To that end, Bryant said UNLV expects international enrollment to remain largely flat through the fall, something he said would “actually be a success.”

Even so, students with I-20s are still in the system and new I-20s are still being issued. OISS officials at both universities said these students will more than likely return in the spring, with many already choosing to defer their enrollments. And at UNR, in particular, Ross said she expects enrollments to bounce back by the next academic year, likely stabilizing by the fall of 2022. 

Beyond the upcoming academic year, administrators who spoke to The Indy were cautiously optimistic, saying in part that pent-up demand — both domestically and abroad — could spell increased enrollment even beyond pre-pandemic numbers. 

“Really [enrollment is] flat, not because of what we're offering, and not because of our student supports, it is flat because of how difficult it is for them to get back here,” Bryant said. “So I just think as those external factors go away, we're going to hit the ground running.”

Research, interrupted  

As administrators expect delays in the return of international students to campuses, many research faculty and graduate students who rely on international travel for studies, access to archives or collaborative research started well before the pandemic have been left “at a standstill.”

Ian Hartshorn, an assistant professor of political science at UNR, said that social science programs alone have a bevy of international ties, be they research collaborations, overseas colleagues or even field research.

“So it's a lot,” Hartshorn said. “And that varies, of course, by field across the university … but it's something that I think all of us have had to adapt to during the pandemic year.
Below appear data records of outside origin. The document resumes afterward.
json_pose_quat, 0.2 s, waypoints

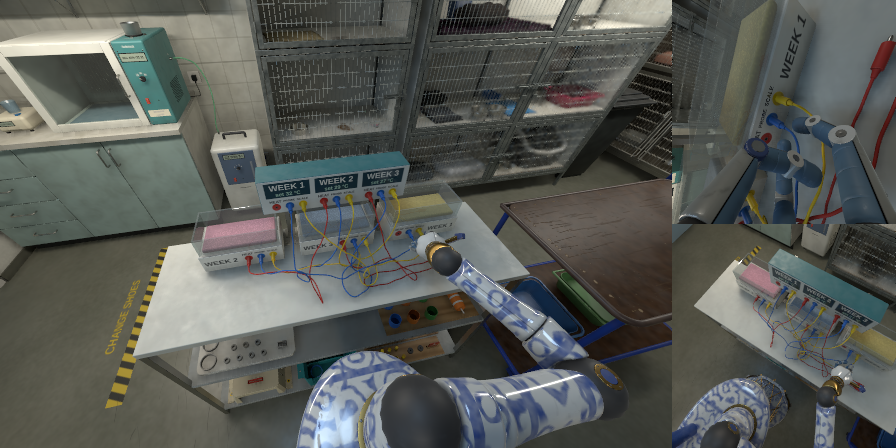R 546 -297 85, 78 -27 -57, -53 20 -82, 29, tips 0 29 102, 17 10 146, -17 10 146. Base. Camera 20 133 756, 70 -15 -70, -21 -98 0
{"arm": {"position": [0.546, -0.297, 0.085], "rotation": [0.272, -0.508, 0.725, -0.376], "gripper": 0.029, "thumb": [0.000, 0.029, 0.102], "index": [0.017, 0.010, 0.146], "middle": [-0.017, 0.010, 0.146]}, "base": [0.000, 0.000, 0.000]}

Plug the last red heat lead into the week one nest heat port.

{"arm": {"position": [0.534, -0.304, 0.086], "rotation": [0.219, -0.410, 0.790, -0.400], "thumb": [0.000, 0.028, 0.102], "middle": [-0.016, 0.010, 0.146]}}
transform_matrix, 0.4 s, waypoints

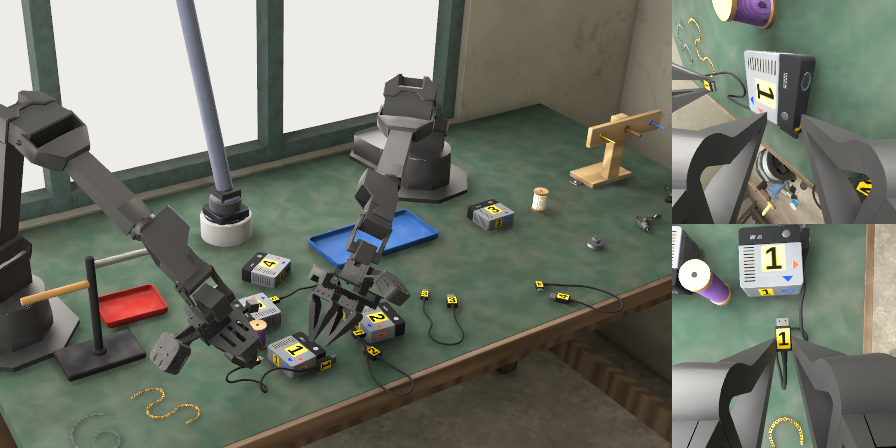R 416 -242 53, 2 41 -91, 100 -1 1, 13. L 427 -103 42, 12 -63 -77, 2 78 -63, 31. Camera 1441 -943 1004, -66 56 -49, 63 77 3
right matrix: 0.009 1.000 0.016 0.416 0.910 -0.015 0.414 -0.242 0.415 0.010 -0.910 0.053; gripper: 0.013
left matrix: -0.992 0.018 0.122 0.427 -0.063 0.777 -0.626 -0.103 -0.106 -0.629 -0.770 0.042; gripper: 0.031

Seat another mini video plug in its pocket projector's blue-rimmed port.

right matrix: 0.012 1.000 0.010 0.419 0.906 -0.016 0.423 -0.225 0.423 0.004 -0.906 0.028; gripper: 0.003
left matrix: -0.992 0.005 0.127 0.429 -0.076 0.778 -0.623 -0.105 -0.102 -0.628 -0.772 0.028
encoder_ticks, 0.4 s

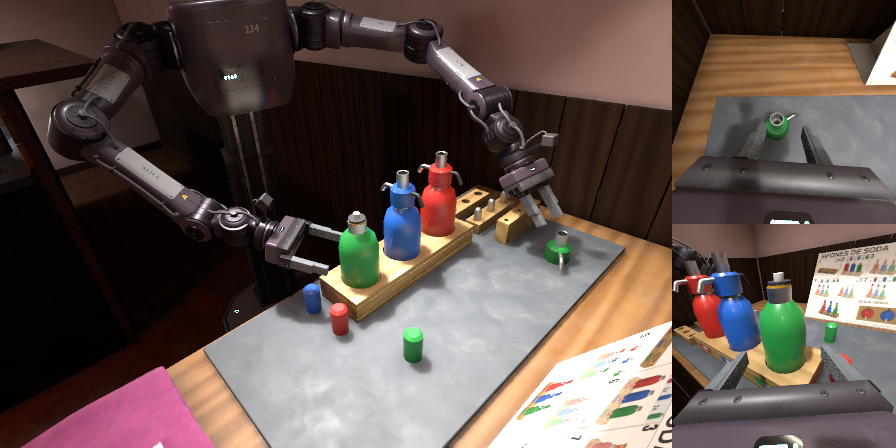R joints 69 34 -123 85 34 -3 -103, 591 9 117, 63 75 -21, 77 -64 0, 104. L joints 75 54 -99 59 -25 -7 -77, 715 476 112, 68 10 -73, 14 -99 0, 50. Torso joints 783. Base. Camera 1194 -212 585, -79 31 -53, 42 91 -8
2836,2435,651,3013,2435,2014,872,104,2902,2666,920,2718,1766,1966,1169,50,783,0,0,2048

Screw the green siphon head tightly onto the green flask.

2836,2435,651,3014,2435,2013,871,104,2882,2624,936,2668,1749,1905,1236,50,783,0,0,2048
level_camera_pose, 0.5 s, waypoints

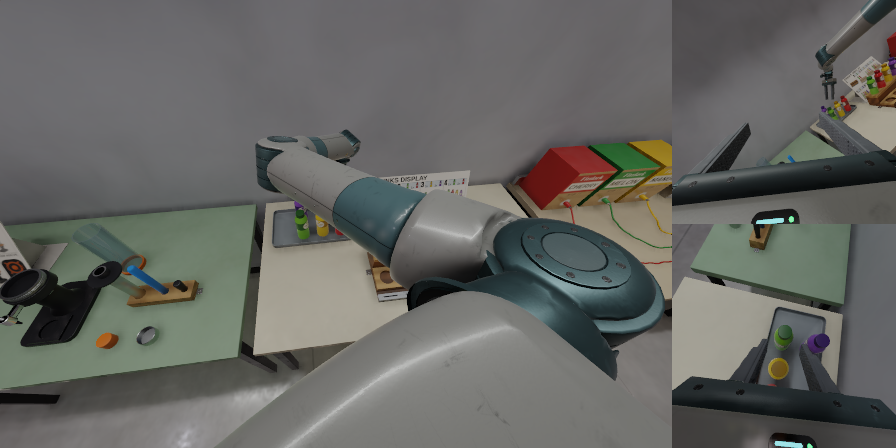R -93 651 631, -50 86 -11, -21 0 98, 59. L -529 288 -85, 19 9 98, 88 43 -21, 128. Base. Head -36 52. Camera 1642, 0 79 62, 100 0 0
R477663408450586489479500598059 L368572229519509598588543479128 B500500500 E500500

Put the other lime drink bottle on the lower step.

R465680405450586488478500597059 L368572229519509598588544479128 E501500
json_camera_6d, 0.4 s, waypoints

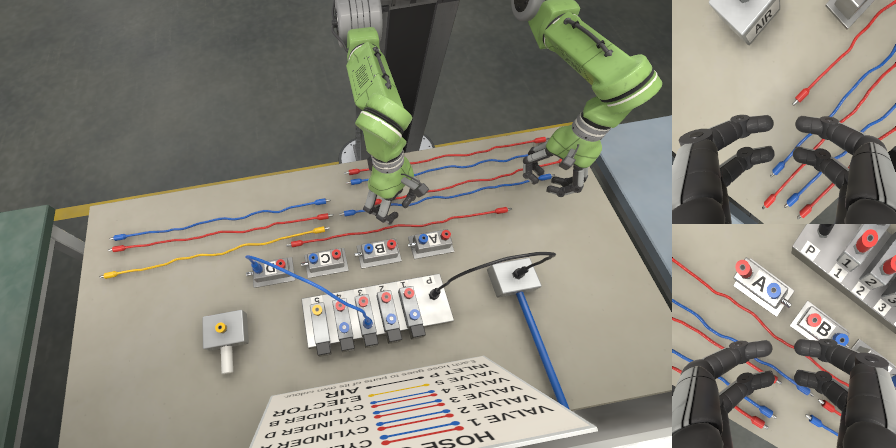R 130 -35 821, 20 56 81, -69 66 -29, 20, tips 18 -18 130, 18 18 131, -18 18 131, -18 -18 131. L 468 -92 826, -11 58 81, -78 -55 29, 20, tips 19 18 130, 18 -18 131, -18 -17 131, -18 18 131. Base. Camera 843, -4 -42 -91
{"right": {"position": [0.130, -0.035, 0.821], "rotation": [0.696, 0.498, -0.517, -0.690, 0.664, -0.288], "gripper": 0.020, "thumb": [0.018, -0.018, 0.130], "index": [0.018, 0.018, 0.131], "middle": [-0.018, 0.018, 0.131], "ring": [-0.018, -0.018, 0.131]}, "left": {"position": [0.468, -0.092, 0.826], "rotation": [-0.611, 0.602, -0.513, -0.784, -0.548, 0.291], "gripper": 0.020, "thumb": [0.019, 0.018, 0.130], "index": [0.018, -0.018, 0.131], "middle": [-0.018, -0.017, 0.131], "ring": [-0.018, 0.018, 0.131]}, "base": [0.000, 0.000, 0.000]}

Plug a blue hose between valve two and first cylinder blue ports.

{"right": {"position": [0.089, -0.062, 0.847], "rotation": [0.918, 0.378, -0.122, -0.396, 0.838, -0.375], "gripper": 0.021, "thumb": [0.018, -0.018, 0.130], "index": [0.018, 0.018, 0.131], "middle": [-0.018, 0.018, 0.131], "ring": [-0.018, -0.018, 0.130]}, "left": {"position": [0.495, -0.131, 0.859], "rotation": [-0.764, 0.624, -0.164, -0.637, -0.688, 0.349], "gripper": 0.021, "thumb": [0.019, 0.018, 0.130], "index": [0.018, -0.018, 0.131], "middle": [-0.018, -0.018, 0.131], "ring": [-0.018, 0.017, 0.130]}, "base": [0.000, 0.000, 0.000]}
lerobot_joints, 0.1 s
And it's something that looks like it's going to continue because, of course, the impacts of the pandemic are not equally distributed across the world. We're looking at dealing with ramifications of this, in terms of restrictions to travel, possibly for at least another year.”

As COVID-19 has ravaged the world, killing millions globally and uprooting every major economy, there are few historical analogues for the scale of devastation — even in a sector like academia, which exists as just a small part of the totality of pandemic disruptions. 
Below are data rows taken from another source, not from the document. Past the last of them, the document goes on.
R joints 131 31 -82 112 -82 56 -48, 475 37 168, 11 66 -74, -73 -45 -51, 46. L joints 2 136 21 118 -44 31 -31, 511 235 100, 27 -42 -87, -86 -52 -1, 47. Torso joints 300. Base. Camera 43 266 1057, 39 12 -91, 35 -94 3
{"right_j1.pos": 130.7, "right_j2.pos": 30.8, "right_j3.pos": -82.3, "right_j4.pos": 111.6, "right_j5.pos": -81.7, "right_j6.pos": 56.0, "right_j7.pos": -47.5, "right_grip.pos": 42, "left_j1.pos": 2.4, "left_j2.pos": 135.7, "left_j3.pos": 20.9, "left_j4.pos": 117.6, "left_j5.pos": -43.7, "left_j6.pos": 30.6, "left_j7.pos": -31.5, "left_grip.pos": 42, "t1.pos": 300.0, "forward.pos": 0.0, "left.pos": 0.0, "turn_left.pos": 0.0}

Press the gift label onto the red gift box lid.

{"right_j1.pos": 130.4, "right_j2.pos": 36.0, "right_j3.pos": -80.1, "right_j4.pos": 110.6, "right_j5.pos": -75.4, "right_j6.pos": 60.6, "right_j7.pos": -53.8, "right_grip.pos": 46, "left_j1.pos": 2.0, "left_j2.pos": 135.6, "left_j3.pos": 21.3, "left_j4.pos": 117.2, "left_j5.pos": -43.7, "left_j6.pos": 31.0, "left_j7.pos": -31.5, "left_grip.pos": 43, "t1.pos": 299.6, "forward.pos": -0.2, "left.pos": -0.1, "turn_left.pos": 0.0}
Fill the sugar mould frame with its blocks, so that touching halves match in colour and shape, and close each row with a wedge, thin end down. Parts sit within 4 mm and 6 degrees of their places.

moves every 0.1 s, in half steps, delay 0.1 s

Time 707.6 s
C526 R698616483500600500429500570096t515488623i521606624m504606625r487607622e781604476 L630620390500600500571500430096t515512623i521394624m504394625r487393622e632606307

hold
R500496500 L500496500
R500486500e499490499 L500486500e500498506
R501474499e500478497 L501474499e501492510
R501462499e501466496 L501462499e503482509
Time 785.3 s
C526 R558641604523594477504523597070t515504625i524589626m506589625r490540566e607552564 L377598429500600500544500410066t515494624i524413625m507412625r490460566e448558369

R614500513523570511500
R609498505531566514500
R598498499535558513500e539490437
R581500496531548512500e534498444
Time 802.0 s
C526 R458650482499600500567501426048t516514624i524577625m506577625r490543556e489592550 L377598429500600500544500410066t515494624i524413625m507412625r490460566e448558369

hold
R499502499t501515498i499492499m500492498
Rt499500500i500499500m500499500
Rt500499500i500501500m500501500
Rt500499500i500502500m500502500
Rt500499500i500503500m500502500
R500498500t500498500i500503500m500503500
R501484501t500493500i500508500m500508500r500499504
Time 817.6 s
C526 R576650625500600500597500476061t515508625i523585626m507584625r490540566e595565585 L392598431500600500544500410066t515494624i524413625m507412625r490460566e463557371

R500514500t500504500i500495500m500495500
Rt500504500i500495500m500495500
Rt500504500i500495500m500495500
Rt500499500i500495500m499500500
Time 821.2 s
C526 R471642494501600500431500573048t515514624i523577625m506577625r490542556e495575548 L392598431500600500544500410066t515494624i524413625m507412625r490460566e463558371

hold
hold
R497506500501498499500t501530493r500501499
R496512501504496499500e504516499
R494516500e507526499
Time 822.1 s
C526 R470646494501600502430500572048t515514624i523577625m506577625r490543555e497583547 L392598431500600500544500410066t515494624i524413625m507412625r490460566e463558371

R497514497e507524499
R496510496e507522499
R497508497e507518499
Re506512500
Hartshorn — who specializes in political studies of the Middle East — is no stranger to sudden and wide-reaching travel limitations. But even then, his only comparisons are to wars or revolutions, which still only create regional disruptions, not global. 

“Certainly in my time, as a researcher, there’s never been anything that affected this much of the global academic community at one time,” he said. “I don’t think there’s been anything in living memory that comes close to this.”  
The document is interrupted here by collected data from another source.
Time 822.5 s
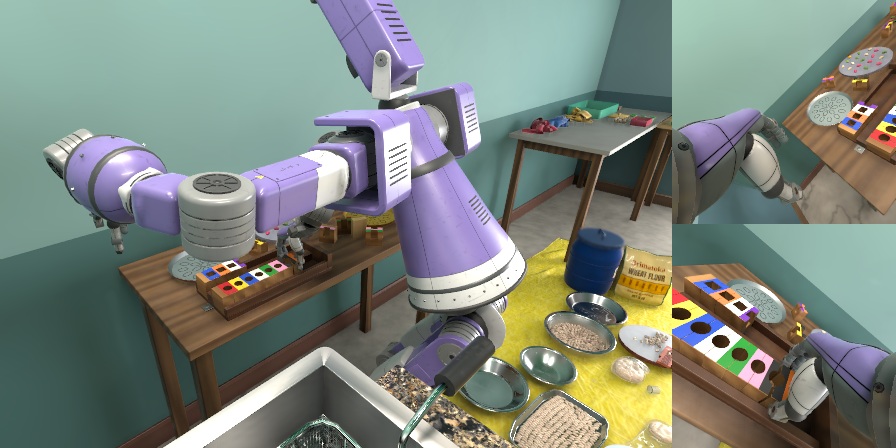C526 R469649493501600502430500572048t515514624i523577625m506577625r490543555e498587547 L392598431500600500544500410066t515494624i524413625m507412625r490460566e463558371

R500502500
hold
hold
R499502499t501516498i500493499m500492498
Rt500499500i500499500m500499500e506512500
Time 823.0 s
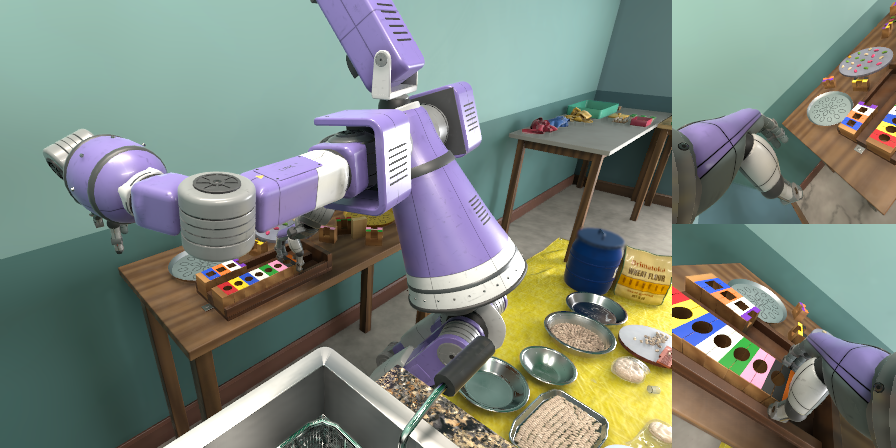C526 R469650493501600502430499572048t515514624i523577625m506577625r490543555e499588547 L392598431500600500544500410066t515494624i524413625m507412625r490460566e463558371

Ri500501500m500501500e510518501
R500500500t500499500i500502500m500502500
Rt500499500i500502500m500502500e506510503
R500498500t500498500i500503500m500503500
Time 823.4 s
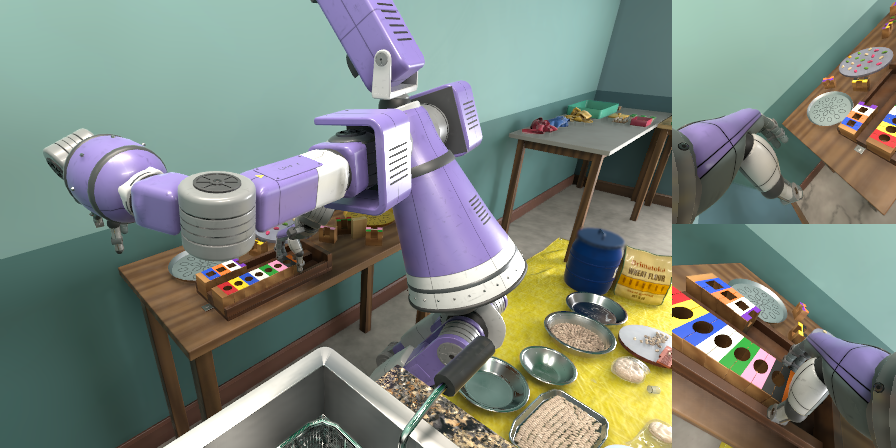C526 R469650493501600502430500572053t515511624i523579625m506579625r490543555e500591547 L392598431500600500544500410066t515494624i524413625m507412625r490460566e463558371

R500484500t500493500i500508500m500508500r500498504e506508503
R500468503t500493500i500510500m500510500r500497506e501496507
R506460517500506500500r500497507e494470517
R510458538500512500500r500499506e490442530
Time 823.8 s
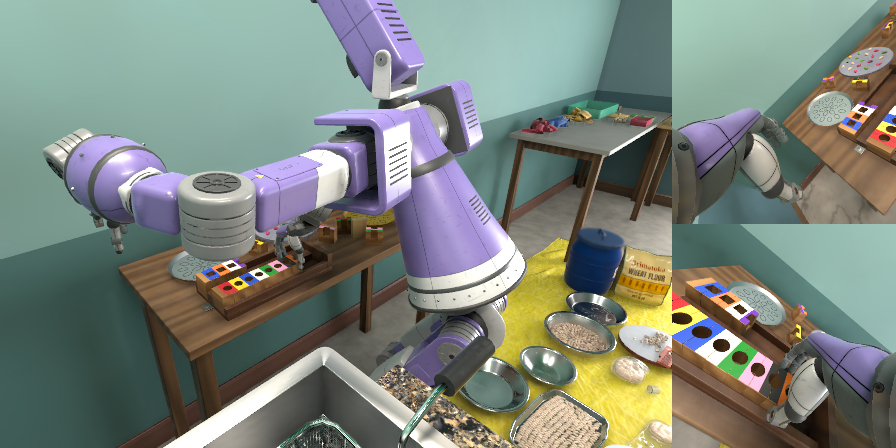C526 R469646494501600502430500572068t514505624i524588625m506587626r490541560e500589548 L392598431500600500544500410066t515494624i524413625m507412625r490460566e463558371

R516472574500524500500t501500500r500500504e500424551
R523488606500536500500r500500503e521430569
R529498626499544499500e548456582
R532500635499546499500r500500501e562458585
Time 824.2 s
Added to these research timeline hiccups are the same visa processing issues plaguing undergraduate admissions. Also the incoming director of the political science department’s graduate program, Hartshorn said that he is still waiting to find out whether students that have already been admitted into the program will be able to arrive in-person in the fall. 

“That [wait] has downstream effects for what classes we offer, research — just trying to figure out exactly who’s going to be able to be here, come the fall,” Hartshorn said. 

Ultimately, he said, the end result is a year or more of lost time eating away at the “ticking clock” of graduate and faculty research projects that often are tied to tight timelines required for grant funding. 

“This really does have a kind of multi-year knock on effect in terms of people planning their research trajectory,” Hartshorn said. “In the social sciences, it's not uncommon for our research trajectories to be two and three years. So one year lost, one summer lost to research for interviews or archival work, travel — things like that — could mean that there's two or three years to adjust what you expected to be doing.”